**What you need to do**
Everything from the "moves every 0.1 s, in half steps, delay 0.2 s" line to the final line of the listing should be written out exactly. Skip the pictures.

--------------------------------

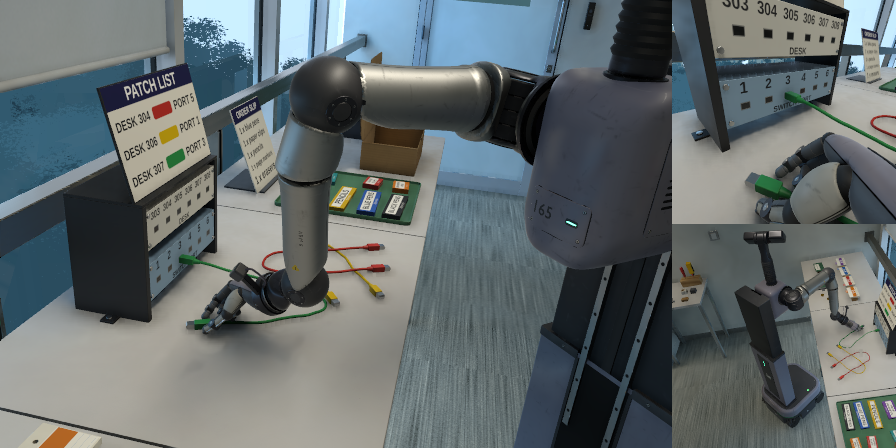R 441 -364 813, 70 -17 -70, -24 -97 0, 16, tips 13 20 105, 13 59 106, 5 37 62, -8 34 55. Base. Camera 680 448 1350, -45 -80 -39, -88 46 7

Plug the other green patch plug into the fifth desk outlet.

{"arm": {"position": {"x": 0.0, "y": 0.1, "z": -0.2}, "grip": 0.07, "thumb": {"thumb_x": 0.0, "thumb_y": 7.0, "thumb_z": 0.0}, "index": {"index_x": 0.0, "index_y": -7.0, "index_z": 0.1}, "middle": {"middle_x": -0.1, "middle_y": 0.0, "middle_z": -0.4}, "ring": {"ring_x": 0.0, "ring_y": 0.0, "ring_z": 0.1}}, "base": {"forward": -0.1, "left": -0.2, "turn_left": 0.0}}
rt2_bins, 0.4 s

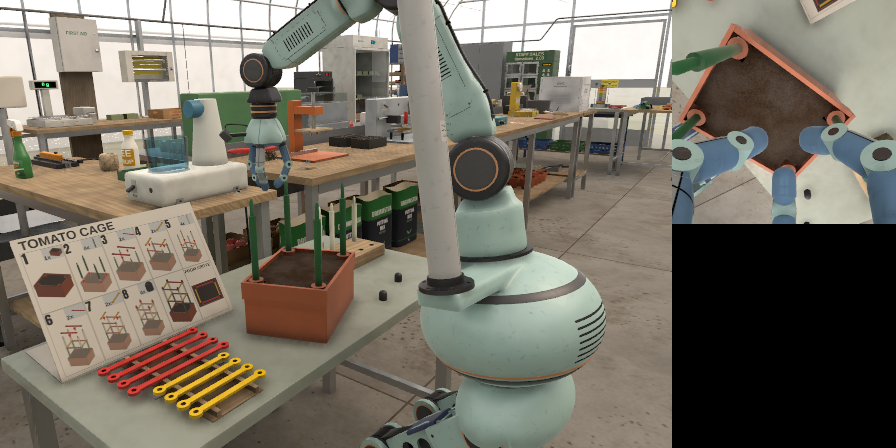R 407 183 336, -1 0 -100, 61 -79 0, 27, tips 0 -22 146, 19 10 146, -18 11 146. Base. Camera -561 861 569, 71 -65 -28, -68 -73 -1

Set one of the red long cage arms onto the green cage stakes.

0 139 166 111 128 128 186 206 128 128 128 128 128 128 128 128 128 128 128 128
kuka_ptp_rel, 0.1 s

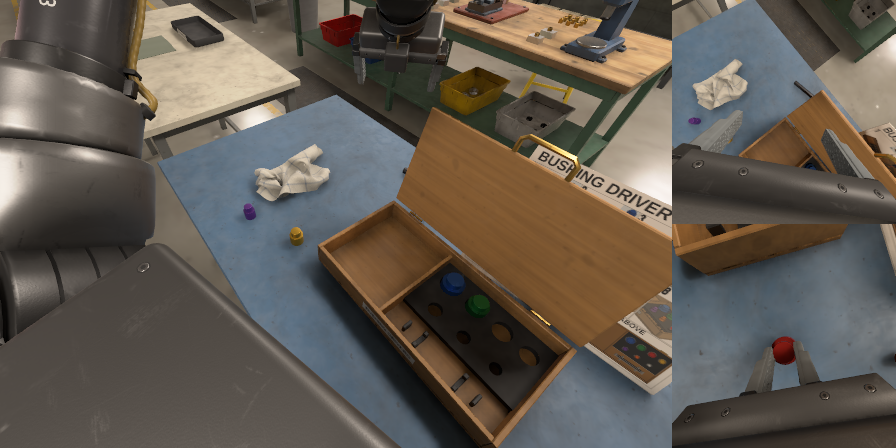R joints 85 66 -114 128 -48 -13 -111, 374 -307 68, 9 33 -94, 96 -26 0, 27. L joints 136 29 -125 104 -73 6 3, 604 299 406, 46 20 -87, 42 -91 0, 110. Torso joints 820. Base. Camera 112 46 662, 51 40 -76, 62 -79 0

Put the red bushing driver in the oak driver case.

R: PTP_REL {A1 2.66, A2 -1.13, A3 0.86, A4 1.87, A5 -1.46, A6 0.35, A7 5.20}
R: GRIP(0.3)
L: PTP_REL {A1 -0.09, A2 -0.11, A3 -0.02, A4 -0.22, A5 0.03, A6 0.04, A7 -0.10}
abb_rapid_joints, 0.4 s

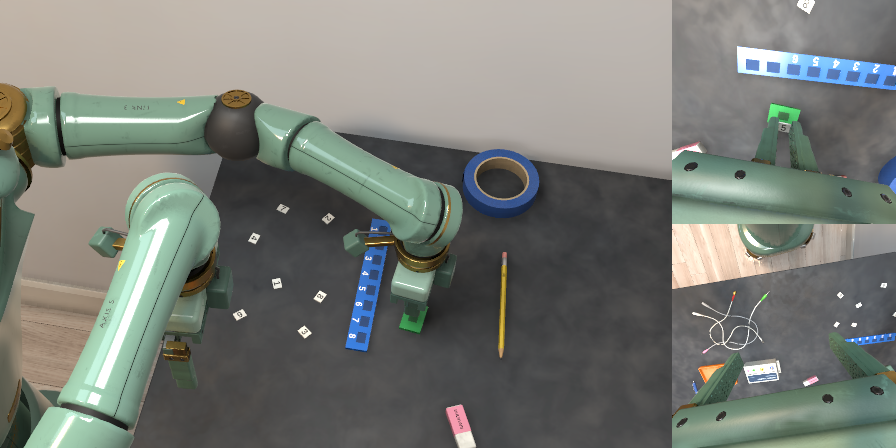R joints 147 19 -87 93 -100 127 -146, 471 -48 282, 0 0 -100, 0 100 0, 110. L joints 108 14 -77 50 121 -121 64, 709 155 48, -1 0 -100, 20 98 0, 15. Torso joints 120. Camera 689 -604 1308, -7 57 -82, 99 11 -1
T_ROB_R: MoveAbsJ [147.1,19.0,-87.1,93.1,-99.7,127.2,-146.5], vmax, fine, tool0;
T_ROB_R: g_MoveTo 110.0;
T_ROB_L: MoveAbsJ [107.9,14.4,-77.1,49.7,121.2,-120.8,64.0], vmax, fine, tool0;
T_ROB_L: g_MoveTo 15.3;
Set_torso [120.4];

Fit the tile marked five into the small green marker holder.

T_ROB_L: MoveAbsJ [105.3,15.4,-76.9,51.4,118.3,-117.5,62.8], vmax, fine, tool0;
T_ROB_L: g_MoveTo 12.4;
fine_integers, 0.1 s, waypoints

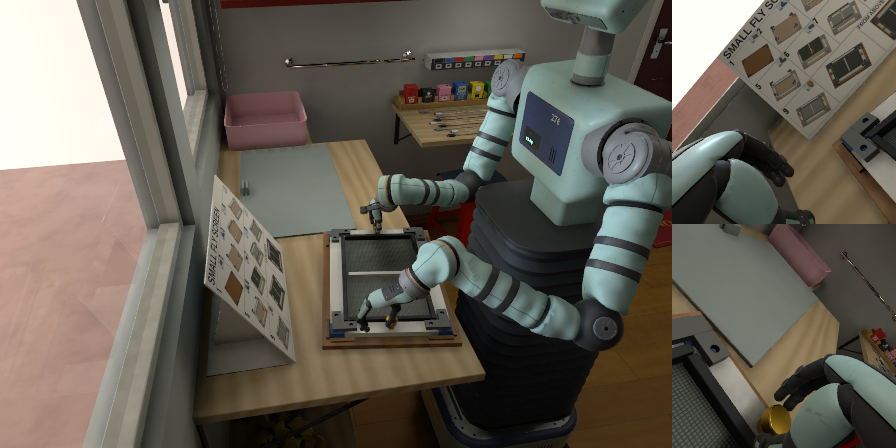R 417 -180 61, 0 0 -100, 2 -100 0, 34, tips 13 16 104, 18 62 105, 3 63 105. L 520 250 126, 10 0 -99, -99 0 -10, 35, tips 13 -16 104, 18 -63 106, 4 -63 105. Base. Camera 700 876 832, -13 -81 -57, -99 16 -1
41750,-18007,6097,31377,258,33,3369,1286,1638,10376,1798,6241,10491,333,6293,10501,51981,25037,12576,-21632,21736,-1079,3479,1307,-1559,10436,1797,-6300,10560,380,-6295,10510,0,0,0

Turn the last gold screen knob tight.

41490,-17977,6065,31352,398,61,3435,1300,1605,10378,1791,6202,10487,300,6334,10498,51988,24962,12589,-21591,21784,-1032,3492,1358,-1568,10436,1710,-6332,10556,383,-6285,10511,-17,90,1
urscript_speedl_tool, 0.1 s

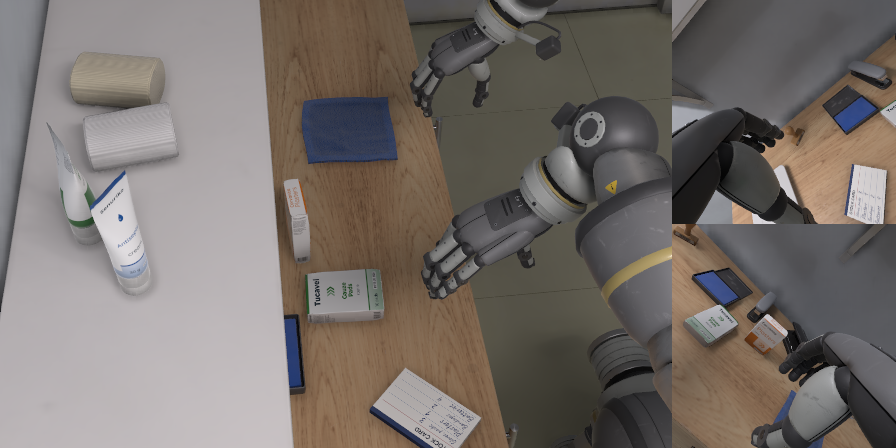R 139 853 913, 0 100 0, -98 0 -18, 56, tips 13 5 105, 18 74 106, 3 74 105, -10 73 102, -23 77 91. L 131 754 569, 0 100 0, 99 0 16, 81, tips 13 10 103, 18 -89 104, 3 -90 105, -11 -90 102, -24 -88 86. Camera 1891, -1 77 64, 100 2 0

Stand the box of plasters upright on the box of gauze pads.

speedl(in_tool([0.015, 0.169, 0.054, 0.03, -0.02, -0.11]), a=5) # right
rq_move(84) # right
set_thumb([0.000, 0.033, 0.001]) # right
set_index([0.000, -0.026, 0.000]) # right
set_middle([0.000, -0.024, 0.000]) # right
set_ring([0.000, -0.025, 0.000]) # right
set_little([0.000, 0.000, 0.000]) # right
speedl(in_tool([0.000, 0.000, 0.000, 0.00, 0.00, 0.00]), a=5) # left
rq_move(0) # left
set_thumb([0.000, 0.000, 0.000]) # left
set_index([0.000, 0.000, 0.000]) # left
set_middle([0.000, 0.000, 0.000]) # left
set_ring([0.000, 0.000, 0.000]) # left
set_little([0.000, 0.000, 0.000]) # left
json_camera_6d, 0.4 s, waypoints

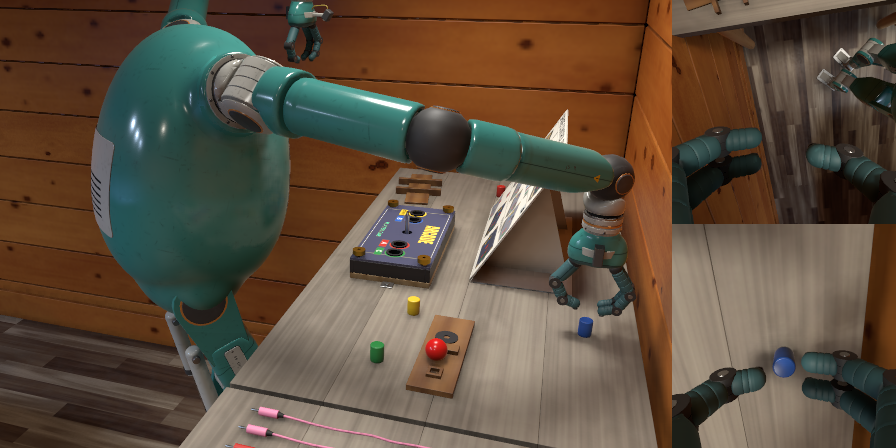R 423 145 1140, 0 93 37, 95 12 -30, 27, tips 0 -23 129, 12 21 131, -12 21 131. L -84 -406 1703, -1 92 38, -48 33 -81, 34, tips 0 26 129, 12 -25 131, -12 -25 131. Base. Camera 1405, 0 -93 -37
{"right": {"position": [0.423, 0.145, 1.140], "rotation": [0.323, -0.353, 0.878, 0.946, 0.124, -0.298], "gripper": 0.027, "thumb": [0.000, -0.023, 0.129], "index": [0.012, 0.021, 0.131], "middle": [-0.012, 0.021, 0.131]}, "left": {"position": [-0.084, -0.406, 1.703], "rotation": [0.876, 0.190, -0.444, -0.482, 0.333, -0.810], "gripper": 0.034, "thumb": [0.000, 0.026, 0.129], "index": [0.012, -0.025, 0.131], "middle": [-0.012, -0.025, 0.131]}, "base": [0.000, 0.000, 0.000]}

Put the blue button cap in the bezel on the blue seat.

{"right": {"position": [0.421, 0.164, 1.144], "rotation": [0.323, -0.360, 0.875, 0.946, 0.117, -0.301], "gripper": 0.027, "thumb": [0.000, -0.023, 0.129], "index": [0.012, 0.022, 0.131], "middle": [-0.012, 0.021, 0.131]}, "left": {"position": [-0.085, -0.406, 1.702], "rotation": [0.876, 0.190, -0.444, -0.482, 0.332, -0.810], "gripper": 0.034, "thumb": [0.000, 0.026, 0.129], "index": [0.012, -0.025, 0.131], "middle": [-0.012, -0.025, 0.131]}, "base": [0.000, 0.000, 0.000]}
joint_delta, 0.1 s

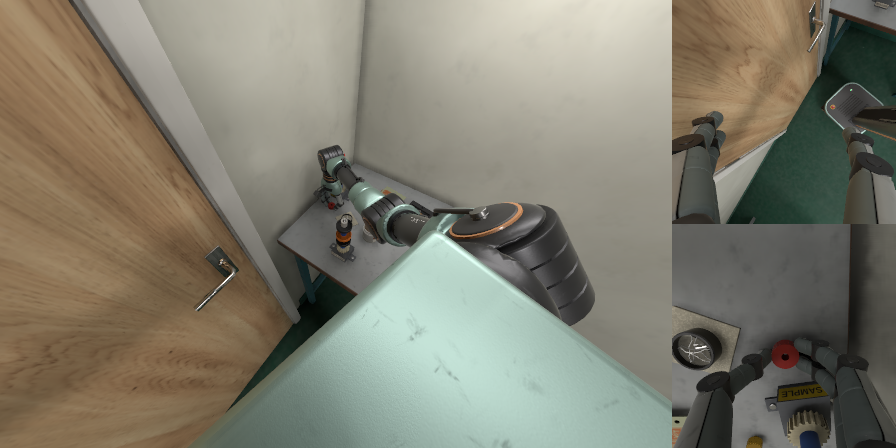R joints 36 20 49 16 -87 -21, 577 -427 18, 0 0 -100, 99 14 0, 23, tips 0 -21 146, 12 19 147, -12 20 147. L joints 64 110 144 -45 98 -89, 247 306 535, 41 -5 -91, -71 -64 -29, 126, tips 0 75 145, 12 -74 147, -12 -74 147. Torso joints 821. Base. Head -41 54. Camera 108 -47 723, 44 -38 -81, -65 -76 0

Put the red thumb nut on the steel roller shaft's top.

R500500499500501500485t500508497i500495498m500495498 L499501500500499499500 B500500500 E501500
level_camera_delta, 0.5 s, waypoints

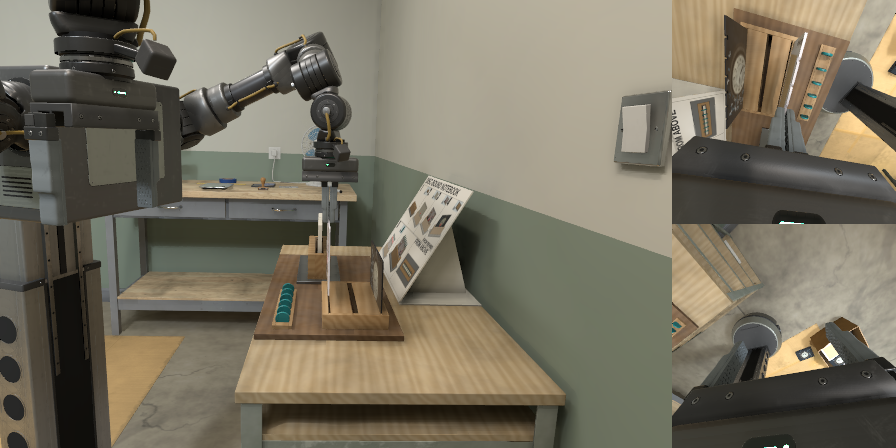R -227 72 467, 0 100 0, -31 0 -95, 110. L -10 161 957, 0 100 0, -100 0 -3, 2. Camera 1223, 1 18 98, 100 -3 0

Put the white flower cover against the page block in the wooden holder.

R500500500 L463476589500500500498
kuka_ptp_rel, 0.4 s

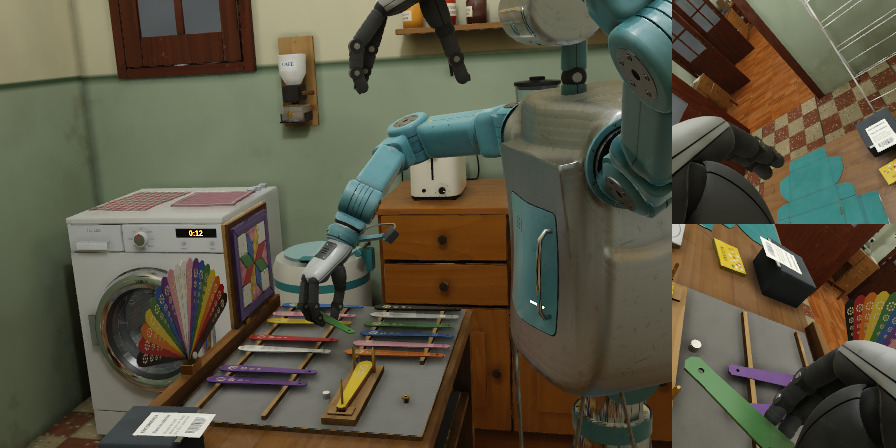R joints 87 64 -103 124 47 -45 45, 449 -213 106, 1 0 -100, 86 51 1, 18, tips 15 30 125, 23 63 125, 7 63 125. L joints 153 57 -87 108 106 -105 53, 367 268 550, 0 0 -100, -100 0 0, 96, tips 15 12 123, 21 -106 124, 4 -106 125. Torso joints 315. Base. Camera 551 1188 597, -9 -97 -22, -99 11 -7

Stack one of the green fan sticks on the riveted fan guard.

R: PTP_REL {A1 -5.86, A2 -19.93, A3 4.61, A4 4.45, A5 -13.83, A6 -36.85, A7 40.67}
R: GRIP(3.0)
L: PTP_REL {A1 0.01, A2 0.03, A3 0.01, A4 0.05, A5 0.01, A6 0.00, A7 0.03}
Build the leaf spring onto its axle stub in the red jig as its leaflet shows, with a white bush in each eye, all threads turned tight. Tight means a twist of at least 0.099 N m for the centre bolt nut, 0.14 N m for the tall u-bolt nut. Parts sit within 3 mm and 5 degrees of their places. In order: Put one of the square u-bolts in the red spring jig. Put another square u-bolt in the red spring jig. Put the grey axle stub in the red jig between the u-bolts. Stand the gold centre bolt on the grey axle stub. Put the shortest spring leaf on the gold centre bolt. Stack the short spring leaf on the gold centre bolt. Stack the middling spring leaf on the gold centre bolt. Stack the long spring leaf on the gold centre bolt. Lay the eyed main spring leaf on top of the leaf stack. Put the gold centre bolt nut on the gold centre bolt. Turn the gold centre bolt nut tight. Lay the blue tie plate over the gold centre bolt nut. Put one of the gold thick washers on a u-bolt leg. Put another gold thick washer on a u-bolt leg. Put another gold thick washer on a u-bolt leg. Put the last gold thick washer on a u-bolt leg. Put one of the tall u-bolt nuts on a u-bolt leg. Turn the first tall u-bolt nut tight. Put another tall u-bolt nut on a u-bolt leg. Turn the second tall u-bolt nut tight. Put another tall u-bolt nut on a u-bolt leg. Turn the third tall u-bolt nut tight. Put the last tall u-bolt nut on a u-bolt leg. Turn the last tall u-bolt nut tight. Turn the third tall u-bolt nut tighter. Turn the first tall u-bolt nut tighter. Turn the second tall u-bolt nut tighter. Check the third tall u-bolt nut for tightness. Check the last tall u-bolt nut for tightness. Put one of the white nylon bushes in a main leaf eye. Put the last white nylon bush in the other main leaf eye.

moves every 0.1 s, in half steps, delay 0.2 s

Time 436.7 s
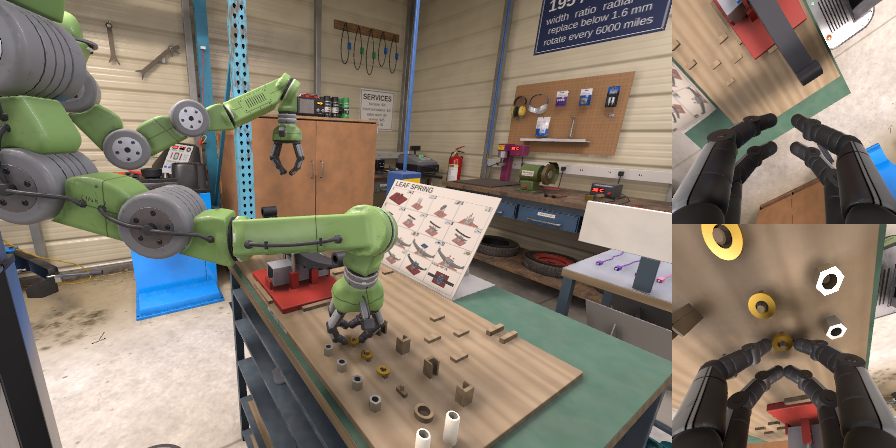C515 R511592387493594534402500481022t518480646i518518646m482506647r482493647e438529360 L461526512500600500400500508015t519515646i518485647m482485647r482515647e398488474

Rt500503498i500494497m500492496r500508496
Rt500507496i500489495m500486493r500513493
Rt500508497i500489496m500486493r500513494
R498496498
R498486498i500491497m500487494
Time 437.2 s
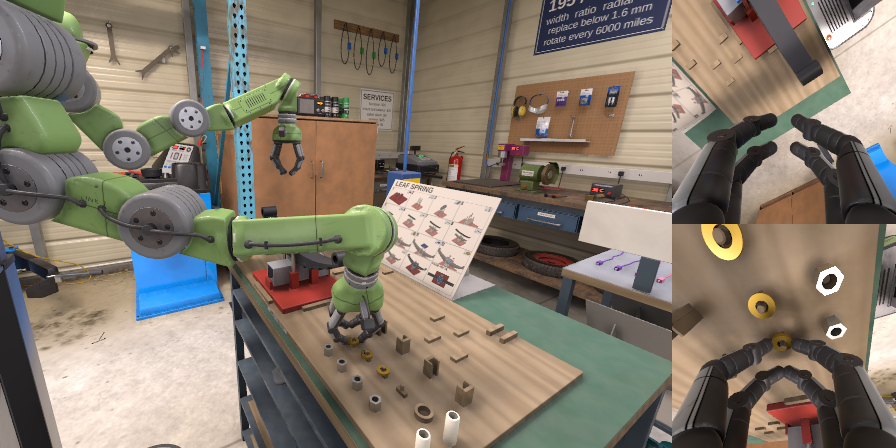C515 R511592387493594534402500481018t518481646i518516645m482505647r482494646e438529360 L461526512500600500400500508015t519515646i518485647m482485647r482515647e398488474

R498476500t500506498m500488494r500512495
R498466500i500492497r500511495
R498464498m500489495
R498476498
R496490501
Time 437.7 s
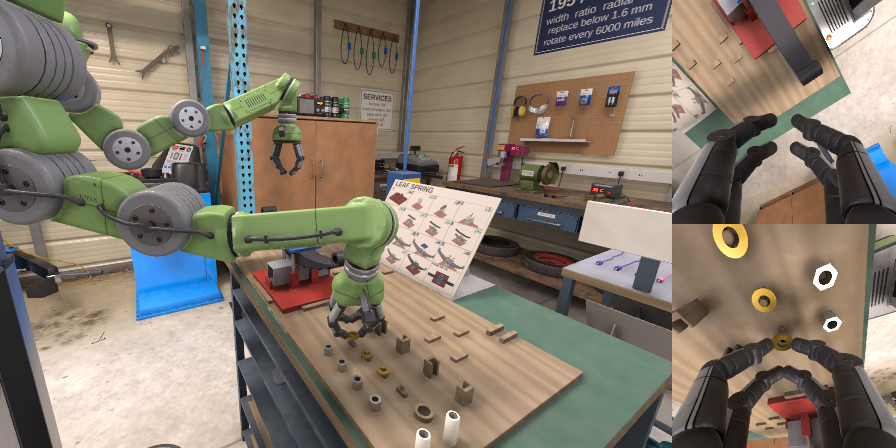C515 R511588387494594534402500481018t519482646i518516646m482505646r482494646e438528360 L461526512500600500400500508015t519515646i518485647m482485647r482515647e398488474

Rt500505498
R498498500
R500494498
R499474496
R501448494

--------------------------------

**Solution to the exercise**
moves every 0.1 s, in half steps, delay 0.2 s

Time 436.7 s
C515 R511592387493594534402500481022t518480646i518518646m482506647r482493647e438529360 L461526512500600500400500508015t519515646i518485647m482485647r482515647e398488474

Rt500503498i500494497m500492496r500508496
Rt500507496i500489495m500486493r500513493
Rt500508497i500489496m500486493r500513494
R498496498
R498486498i500491497m500487494
Time 437.2 s
C515 R511592387493594534402500481018t518481646i518516645m482505647r482494646e438529360 L461526512500600500400500508015t519515646i518485647m482485647r482515647e398488474

R498476500t500506498m500488494r500512495
R498466500i500492497r500511495
R498464498m500489495
R498476498
R496490501
Time 437.7 s
C515 R511588387494594534402500481018t519482646i518516646m482505646r482494646e438528360 L461526512500600500400500508015t519515646i518485647m482485647r482515647e398488474

Rt500505498
R498498500
R500494498
R499474496
R501448494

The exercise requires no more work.